/ Performance  ·  April 5, 2026  ·  4 min read

INP is the metric that actually matters now

Interaction to Next Paint has been the Core Web Vitals metric quietly tanking small business sites since 2024. Here's what it is, how to measure it, and the three things that fix it.

By Rushil Shah
PerformanceWeb DevelopmentSEO

If I audit a small business site in 2026 and one Core Web Vitals metric is red, it’s almost always INP. Not LCP. Not CLS. INP.

Most owners have never heard of it. Worth five minutes to explain what it is, why it matters, and the short list of things that fix it.

What INP measures

Interaction to Next Paint is, roughly, how long it takes between you tapping something and the page visibly reacting. A click, a tap, a keypress — the browser measures the delay before anything on the screen changes in response.

Google’s thresholds:

  • Under 200ms is good. Feels instant.
  • 200–500ms needs work. You’ll notice a hitch.
  • Over 500ms is bad. The page feels broken.

It replaced First Input Delay in 2024 because FID was too easy to pass.

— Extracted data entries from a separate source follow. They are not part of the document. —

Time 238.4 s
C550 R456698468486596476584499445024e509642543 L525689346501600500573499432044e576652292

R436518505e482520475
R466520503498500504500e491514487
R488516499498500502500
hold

FID only measured the very first interaction; INP measures all of them.

Why your site is probably failing it

A site with a slow INP is almost always a site running too much JavaScript on the main thread.

The usual suspects, in rough order of how often I see them:

  • Three or four analytics scripts, each adding their own event listeners.
  • A chat widget (Intercom, Drift, Crisp) loaded on every page instead of only where it’s needed.
  • A cookie banner that blocks interaction until it finishes initialising.
  • A heavy framework hydrating components that don’t actually need to be interactive.
  • A carousel or animation library that runs on every scroll event.

Each one is justifiable in isolation. Together, they mean every tap waits for the main thread to clear. On a mid-range Android phone — which is what most of your users are on — that can easily cost half a second.

How to measure it honestly

Lighthouse is not the right tool. Lighthouse runs on a simulated fast machine and doesn’t capture real interaction patterns.

The two tools to use:

Google Search Console → Core Web Vitals report. This uses actual Chrome user data (CrUX) from real visitors. It’s the only number that matches what Google is ranking on. Look at the mobile report specifically.

Chrome DevTools → Performance panel, with CPU throttling set to 4x slowdown. Record a session where you tap three or four things. Look for long tasks on the main thread. Anything over 50ms is a problem; over 200ms is the problem.

Between those two, you’ll know whether INP is a real issue for your site and where the time is going.

The three things that fix it

In the order I try them:

Remove scripts. Open your site’s source and count the third-party <script> tags. For most small business sites, you need analytics and that’s it. The chat widget can load on the contact page only. The remarketing pixel can load on conversion pages only. The A/B testing tool that nobody has looked at in a year can be deleted. Removing five or ten scripts often moves INP more than any other change.

Defer what’s left. Every non-critical script should have defer or async, and ideally load after the main page is interactive. This includes analytics. A delay of a few hundred milliseconds before analytics loads doesn’t change anything that matters and buys you back main-thread time on the first interaction.

Use an islands architecture, or don’t hydrate at all. If you’re on Next.js or similar and shipping a React tree for a mostly-static marketing page, that’s the problem. Astro’s islands model hydrates only the components that actually need JavaScript, which is usually two or three on a marketing site. Switching frameworks is a big lift; if you can’t, at least audit which components are hydrating and why.

What not to do

Don’t install a “speed optimisation” plugin and assume it fixed things. Those plugins mostly add caching, which helps LCP, not INP. INP is a main-thread problem; caching doesn’t solve it.

Don’t buy a faster server. Same reason.

Don’t add an AMP version. AMP is in maintenance mode and Google stopped giving it preferential treatment in 2021.

Why it’s worth the work

The March 2026 core update amplified the gap between sites that pass all three Core Web Vitals and sites that fail any of them. The penalty for a bad INP is no longer mainly about users bouncing — that was already a problem — it’s increasingly about rankings.

For a small business site, that’s usually the difference between showing up on page one for “painter near me” and showing up on page two. Same site, same content, same backlinks. Just faster.